2. If, after the reminder referred to in paragraph 1 of this rule, the
State party does not submit the report required under rule 58 of these rules,
the Committee shall so state in the annual report which it submits to the
Council.

Form and content of reports
Rule 60
1. Upon approval of the Council, the Committee may inform the
States parties, through the Secretary-General, of its wishes regarding the form and contents of the reports to be submitted under article 16 of the Covenant and the programme established by Council resolution 1988/4.
2. The general guidelines for reports by the States parties may, when
necessary, be considered by the Committee with a view to making suggestions
for their improvement.
Consideration of reports
Rule 61
The Committee shall consider the reports submitted by States parties to the Covenant in accordance with the programme established by Council resolution 1988/4.
The Committee shall normally consider the reports submitted by States parties under article 16 of the Covenant in the order in which they have been received by the Secretary-General.
Reports of the States parties scheduled for consideration by the Committee shall be made available to the members of the Committee at least six weeks before the opening of the session of the Committee. Any reports by States parties received by the Secretary-General for processing less
than 12 weeks before the opening of the session shall be made available to the Committee at its session in the following year.
Attendance by States parties at examination of reports
Rule 62
Representatives of the reporting States are entitled to be present at the meetings of the Committee when their reports are examined. Such representatives should be able to make statements on the reports submitted by their States and reply to questions which may be put to them by the members of the Committee.
The Secretary-General shall notify the States parties as early as possible of the opening date and duration of the session of the Committee at which their respective reports are scheduled for consideration.

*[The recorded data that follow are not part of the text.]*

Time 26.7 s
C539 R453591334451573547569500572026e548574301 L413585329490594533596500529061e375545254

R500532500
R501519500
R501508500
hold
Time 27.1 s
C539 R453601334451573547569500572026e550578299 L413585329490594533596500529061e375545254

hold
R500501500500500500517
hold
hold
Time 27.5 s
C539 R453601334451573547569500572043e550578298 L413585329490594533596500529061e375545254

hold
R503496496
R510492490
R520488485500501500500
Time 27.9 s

For the meetings referred to in the preceding paragraph, representatives of the States parties concerned shall be specially invited to attend.
Request for additional information
Rule 63
1. When considering a report submitted by a State party under article 16 of the Covenant, the Committee shall first satisfy itself that the report provides all the information required under existing guidelines.

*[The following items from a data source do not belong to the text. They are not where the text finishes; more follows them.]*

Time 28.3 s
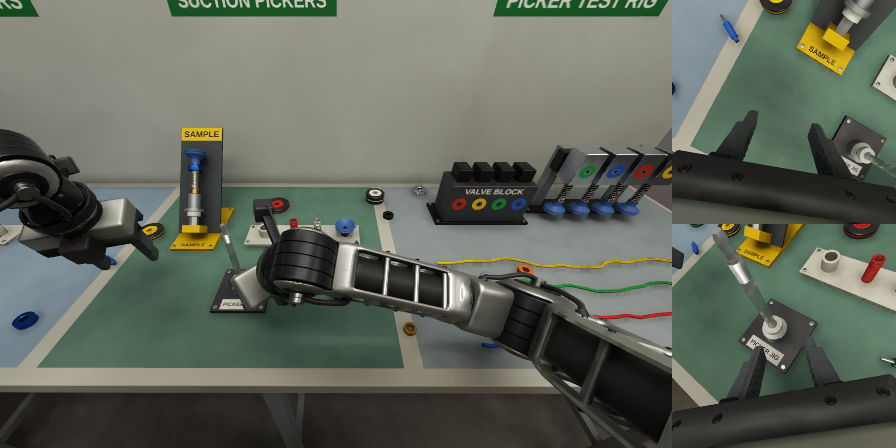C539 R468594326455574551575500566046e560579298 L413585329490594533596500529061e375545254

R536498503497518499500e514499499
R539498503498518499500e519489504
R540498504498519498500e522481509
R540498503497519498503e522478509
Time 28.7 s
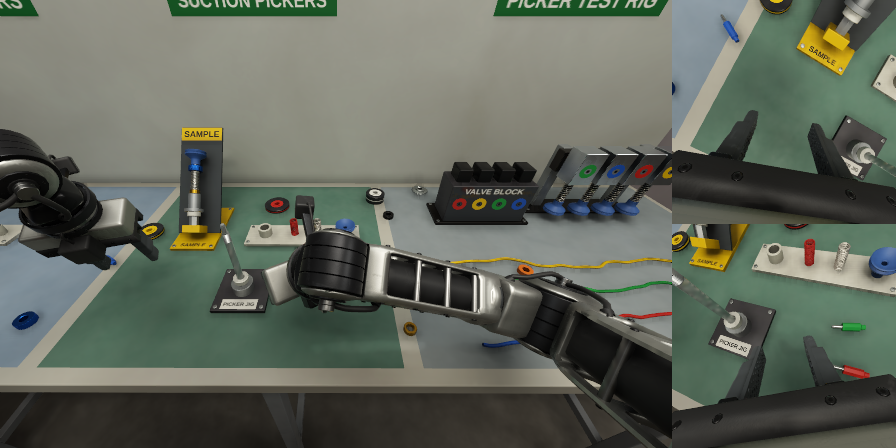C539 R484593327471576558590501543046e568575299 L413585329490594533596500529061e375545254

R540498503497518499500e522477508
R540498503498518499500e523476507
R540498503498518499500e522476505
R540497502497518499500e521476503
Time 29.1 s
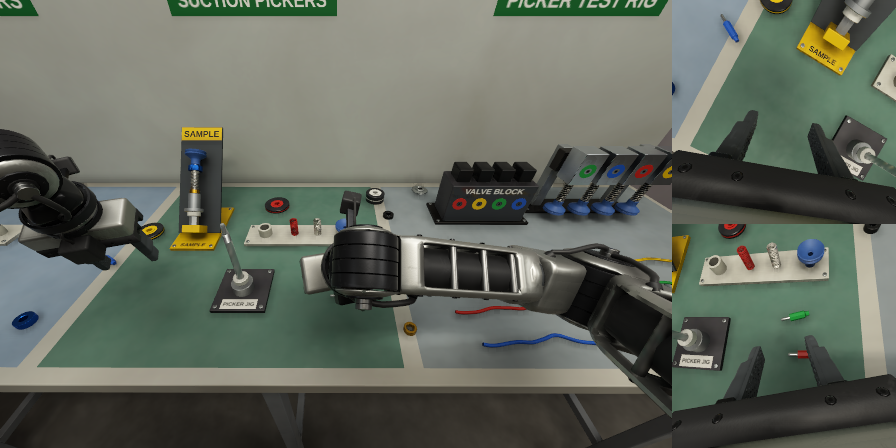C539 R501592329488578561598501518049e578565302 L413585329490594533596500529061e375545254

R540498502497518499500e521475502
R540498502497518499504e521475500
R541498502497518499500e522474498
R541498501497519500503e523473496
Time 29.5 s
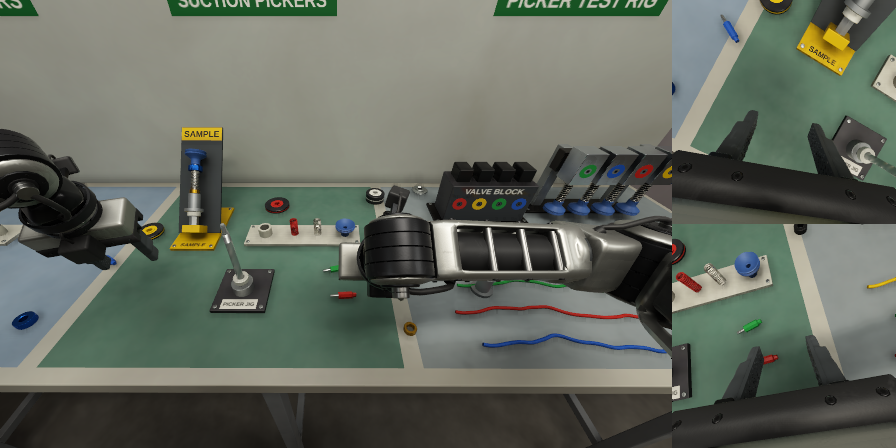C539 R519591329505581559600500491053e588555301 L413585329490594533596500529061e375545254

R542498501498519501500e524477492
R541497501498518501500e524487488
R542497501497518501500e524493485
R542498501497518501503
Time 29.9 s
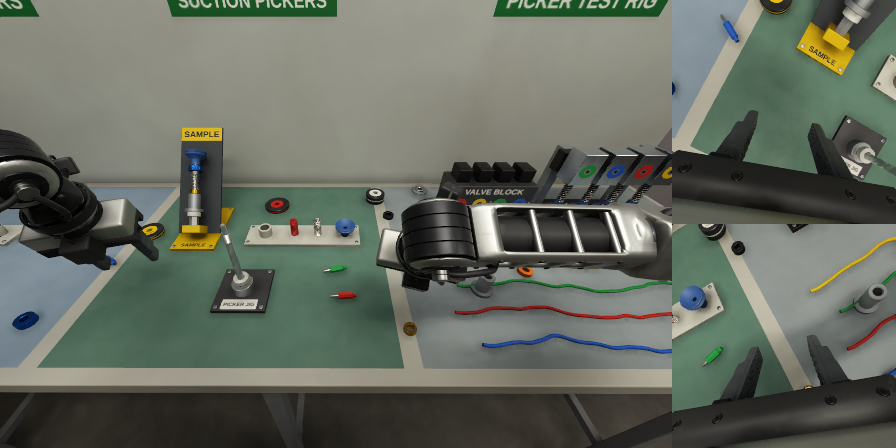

2. If a report of a State party to the Covenant, in the opinion of the Committee, does not contain sufficient information, the Committee may request the State concerned to furnish the additional information which is required, indicating the manner as well as the time within which the said information should be submitted.
Suggestions and recommendations
Rule 64
The Committee shall make suggestions and recommendations of a general nature on the basis of its consideration of reports submitted by States parties and of the reports submitted by the specialized agencies in order to assist the Council to fulfil, in particular, its responsibilities under articles 21 and 22 of the Covenant. The Committee may also make suggestions for the consideration by the Council with reference to articles 19 and 23 of the Covenant.
General comments
Rule 65
The Committee may prepare general comments based on the various articles and provisions of the Covenant with a view to assisting States parties in fulfilling their reporting obligations.
XVI. REPORTS FROM SPECIALIZED AGENCIES UNDER ARTICLE 18 OF THE COVENANT
Submission of reports
Rule 66
In accordance with the provisions of article 18 of the Covenant and the arrangements made by the Council thereunder, the specialized agencies are called upon to submit reports on the progress made in achieving the observance of the provisions of the Covenant falling within the scope of their activities. These reports may include particulars of decisions and recommendations on such implementation adopted by their competent organs.
Consideration of reports
Rule 67
The Committee is entrusted with the task of considering the reports of the specialized agencies, submitted to the Council in accordance with article 18 of the Covenant and the programme established under Council resolution 1988 (LX).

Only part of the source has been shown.